Il tema della festa è la santità, ma è ancora di moda?

«No. O meglio sì, ma bisogna renderla attuale. Noi cattolici dobbiamo capire cosa voglia dire essere insieme interpreti del Vangelo e interpreti di quest’epoca. Un santo è un uomo che vive da Dio nel suo tempo. Tutti i grandi Santi sono stati per certi versi fuori dal mondo, fuori dalle logiche della società, ma più di altri hanno rappresentato una rivoluzione per la loro epoca. Anche oggi la santità chiede ai cristiani di riuscire a trovare modi nuovi, anche trasgressivi, per essere gli interpreti migliori di quanto sta capitando adesso».

Il Papa ha chiesto ai giovani, nel messaggio per la trentanovesima GMG, di essere pellegrini e non semplici turisti, di camminare senza stancarsi. Come si fa?

«È importante camminare insieme agli altri, perché da soli è tutto più difficile. Insieme non solo è più facile, ma è pure più giusto e più vero. Gesù non fa da solo il Messia, ma insieme ai discepoli. Anche noi, se vogliamo camminare verso Dio, la felicità, la santità, dobbiamo capire prima con chi stiamo camminando in quella direzione».

Fraternità è il nome della community che anima la festa, il motto è “Vivere da Dio”. Quindi, è possibile?

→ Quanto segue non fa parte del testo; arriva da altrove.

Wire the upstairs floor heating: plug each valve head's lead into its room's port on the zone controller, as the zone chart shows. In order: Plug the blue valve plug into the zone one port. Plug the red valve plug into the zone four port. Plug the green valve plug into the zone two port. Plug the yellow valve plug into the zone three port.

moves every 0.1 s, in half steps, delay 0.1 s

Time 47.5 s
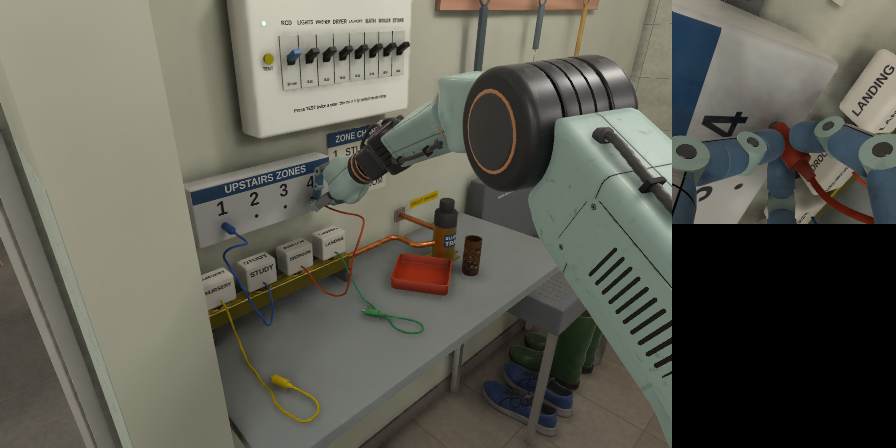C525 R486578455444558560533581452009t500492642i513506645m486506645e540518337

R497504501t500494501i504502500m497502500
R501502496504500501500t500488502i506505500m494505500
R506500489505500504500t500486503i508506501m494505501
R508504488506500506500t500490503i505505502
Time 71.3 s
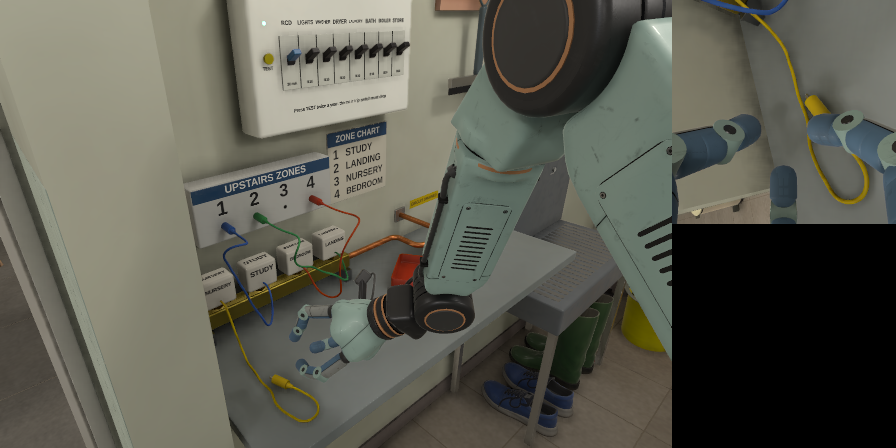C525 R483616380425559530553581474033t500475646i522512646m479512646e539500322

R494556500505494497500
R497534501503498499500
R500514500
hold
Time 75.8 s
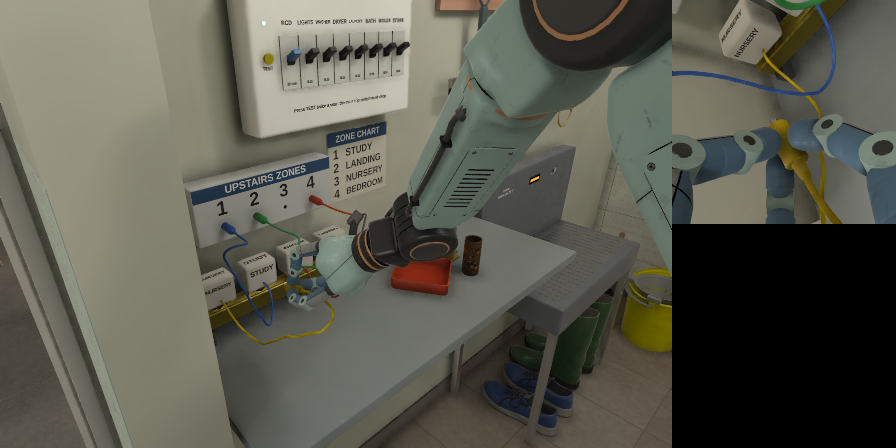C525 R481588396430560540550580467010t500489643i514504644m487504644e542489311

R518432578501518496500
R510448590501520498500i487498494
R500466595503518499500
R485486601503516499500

«Sì, lo testimoniano i ragazzi che stanno con me e animano questa giornata. Nel momento in cui un ragazzo fa un’esperienza forte di Dio e lo fa insieme ad altri amici la sua vita cambia, fiorisce, fa la differenza. Provare per credere. Credo che la santità oggi passi attraverso questi giovani che incontrano veramente Dio e riescono a stare in mezzo ai loro coetanei con una luce che il mondo, tante volte, sembra aver dimenticato. È grazie a questa piccola luce che tanti altri si illuminano».

https://youtu.be/s775MYU2eCs

«Cari ragazzi, aiutate gli adulti a ritornare giovani»

Il Vescovo e don Domenico Petti all'incontro con don Alberto Ravagnani
Il Vescovo con don Domenico Petti

La Festa diocesana dei giovani con don Alberto Ravagnani ha avuto come motore la consulta di Pastorale giovanile guidata da don Domenico Petti.

Il sacerdote è stato ringraziato dal vescovo mons. Giuseppe Giudice che ha detto ai presenti: «La santità non è una immagine edulcorata. Essere santi significa rispondere nella totalità, con tutta la nostra vita, al Signore che ci ama e ci vuole bene. Il quale non ci giudica ma ci aiuta a camminare. Vi do un compito: aiutate gli adulti a ritornare giovani».